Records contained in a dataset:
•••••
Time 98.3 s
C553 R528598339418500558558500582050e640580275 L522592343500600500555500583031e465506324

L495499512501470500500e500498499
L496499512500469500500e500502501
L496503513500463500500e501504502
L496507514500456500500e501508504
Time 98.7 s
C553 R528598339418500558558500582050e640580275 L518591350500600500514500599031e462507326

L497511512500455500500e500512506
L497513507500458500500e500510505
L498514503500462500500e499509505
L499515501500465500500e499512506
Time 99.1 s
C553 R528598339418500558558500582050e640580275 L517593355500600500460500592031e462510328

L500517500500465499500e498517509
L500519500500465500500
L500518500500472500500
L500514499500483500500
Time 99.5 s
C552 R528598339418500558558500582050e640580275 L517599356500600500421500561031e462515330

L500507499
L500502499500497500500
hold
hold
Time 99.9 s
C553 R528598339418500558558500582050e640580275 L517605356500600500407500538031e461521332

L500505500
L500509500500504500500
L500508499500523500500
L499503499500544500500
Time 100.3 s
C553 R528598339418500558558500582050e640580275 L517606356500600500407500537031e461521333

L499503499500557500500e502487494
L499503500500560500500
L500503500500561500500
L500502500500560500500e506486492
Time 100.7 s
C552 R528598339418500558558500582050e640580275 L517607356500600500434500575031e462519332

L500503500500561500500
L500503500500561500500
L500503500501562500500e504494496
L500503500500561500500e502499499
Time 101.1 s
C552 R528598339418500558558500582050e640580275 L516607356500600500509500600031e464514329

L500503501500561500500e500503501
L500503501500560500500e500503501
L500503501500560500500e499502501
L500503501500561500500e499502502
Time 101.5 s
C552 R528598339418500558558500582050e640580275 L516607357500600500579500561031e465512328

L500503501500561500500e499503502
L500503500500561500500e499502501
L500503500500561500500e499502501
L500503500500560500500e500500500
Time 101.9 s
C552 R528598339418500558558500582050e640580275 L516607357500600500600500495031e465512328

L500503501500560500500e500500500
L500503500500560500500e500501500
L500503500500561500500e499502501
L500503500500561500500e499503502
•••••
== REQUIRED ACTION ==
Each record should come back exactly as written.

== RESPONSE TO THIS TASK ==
Time 98.3 s
C553 R528598339418500558558500582050e640580275 L522592343500600500555500583031e465506324

L495499512501470500500e500498499
L496499512500469500500e500502501
L496503513500463500500e501504502
L496507514500456500500e501508504
Time 98.7 s
C553 R528598339418500558558500582050e640580275 L518591350500600500514500599031e462507326

L497511512500455500500e500512506
L497513507500458500500e500510505
L498514503500462500500e499509505
L499515501500465500500e499512506
Time 99.1 s
C553 R528598339418500558558500582050e640580275 L517593355500600500460500592031e462510328

L500517500500465499500e498517509
L500519500500465500500
L500518500500472500500
L500514499500483500500
Time 99.5 s
C552 R528598339418500558558500582050e640580275 L517599356500600500421500561031e462515330

L500507499
L500502499500497500500
hold
hold
Time 99.9 s
C553 R528598339418500558558500582050e640580275 L517605356500600500407500538031e461521332

L500505500
L500509500500504500500
L500508499500523500500
L499503499500544500500
Time 100.3 s
C553 R528598339418500558558500582050e640580275 L517606356500600500407500537031e461521333

L499503499500557500500e502487494
L499503500500560500500
L500503500500561500500
L500502500500560500500e506486492
Time 100.7 s
C552 R528598339418500558558500582050e640580275 L517607356500600500434500575031e462519332

L500503500500561500500
L500503500500561500500
L500503500501562500500e504494496
L500503500500561500500e502499499
Time 101.1 s
C552 R528598339418500558558500582050e640580275 L516607356500600500509500600031e464514329

L500503501500561500500e500503501
L500503501500560500500e500503501
L500503501500560500500e499502501
L500503501500561500500e499502502
Time 101.5 s
C552 R528598339418500558558500582050e640580275 L516607357500600500579500561031e465512328

L500503501500561500500e499503502
L500503500500561500500e499502501
L500503500500561500500e499502501
L500503500500560500500e500500500
Time 101.9 s
C552 R528598339418500558558500582050e640580275 L516607357500600500600500495031e465512328

L500503501500560500500e500500500
L500503500500560500500e500501500
L500503500500561500500e499502501
L500503500500561500500e499503502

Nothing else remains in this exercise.